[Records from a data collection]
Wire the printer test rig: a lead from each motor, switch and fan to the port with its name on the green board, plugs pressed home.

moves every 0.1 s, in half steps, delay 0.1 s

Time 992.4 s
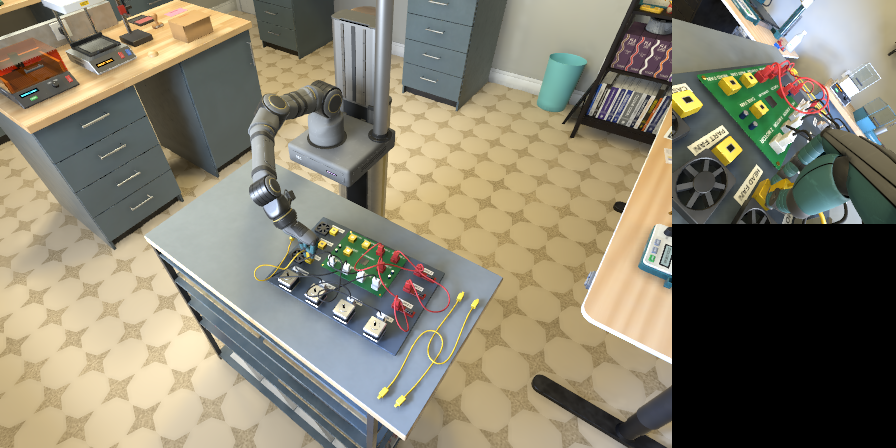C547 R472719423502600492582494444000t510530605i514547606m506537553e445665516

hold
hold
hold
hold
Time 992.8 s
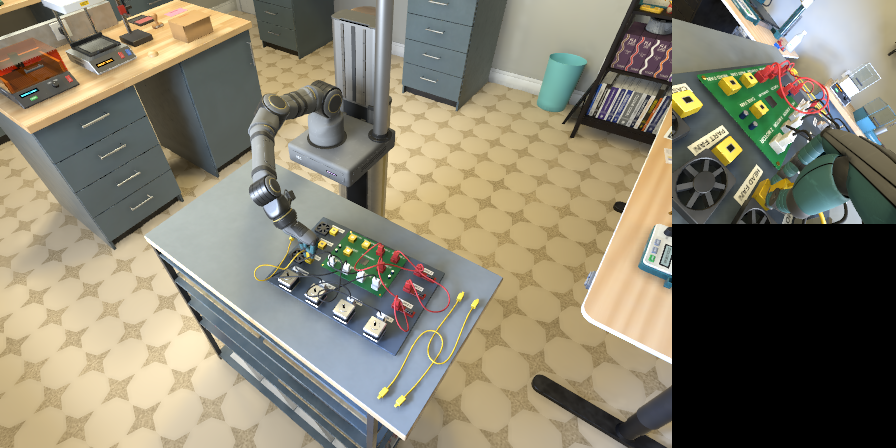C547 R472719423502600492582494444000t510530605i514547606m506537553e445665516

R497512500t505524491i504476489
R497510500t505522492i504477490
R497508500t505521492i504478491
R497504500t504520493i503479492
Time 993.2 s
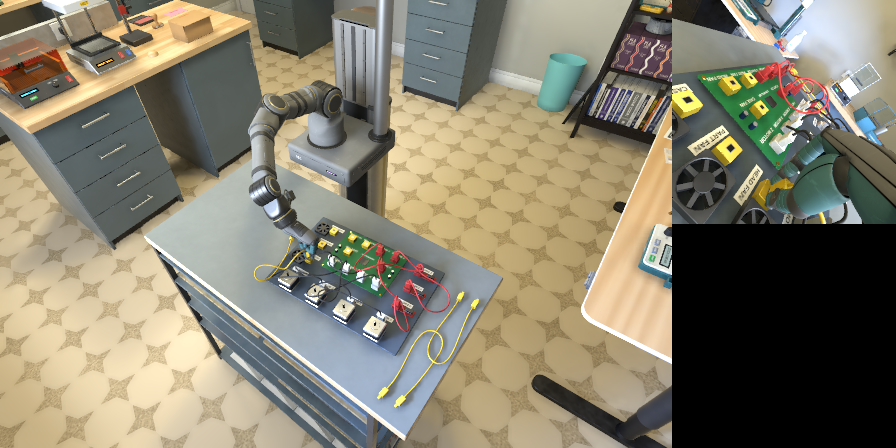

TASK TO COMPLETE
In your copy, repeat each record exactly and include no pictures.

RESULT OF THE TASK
Wire the printer test rig: a lead from each motor, switch and fan to the port with its name on the green board, plugs pressed home.

moves every 0.1 s, in half steps, delay 0.1 s

Time 992.4 s
C547 R472719423502600492582494444000t510530605i514547606m506537553e445665516

hold
hold
hold
hold
Time 992.8 s
C547 R472719423502600492582494444000t510530605i514547606m506537553e445665516

R497512500t505524491i504476489
R497510500t505522492i504477490
R497508500t505521492i504478491
R497504500t504520493i503479492
Time 993.2 s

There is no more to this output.